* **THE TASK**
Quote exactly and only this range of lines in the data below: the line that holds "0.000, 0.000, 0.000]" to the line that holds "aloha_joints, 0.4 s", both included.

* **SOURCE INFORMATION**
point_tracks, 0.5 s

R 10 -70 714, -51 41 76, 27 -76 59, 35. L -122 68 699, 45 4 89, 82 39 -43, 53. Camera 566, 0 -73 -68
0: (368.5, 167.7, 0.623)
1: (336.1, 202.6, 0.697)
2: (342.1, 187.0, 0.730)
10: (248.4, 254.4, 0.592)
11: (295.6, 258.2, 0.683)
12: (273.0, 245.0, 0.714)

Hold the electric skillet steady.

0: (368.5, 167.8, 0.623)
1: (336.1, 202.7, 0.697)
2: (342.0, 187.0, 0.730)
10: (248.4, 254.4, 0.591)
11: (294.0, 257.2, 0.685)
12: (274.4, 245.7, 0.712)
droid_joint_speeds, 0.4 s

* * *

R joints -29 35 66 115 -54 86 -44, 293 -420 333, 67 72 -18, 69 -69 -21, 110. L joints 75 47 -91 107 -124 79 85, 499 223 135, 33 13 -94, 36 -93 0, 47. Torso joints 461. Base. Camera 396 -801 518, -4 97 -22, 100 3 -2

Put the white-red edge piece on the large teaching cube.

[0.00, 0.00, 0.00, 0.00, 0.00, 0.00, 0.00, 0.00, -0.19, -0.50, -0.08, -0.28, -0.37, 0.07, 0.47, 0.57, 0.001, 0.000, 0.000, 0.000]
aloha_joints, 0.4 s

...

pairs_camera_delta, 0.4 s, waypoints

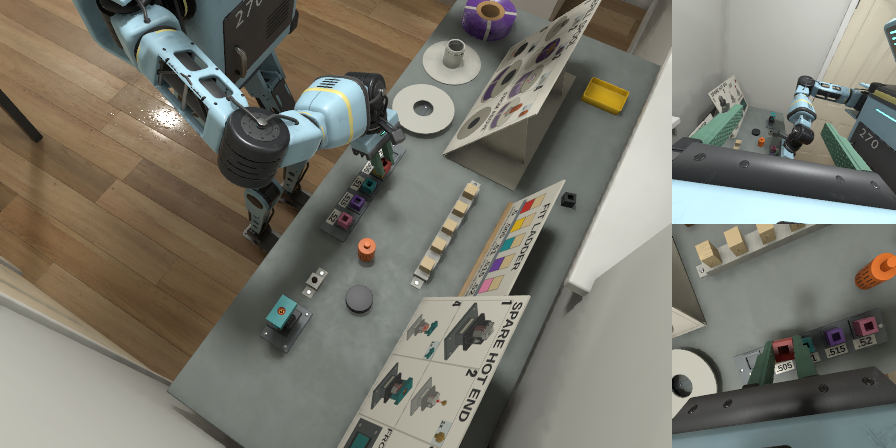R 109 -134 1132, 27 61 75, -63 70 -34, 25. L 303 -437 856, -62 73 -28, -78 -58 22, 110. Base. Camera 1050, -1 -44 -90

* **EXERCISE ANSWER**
[0.00, 0.00, 0.00, 0.00, 0.00, 0.00, 0.00, 0.00, -0.19, -0.50, -0.08, -0.28, -0.37, 0.07, 0.47, 0.57, 0.001, 0.000, 0.000, 0.000]
aloha_joints, 0.4 s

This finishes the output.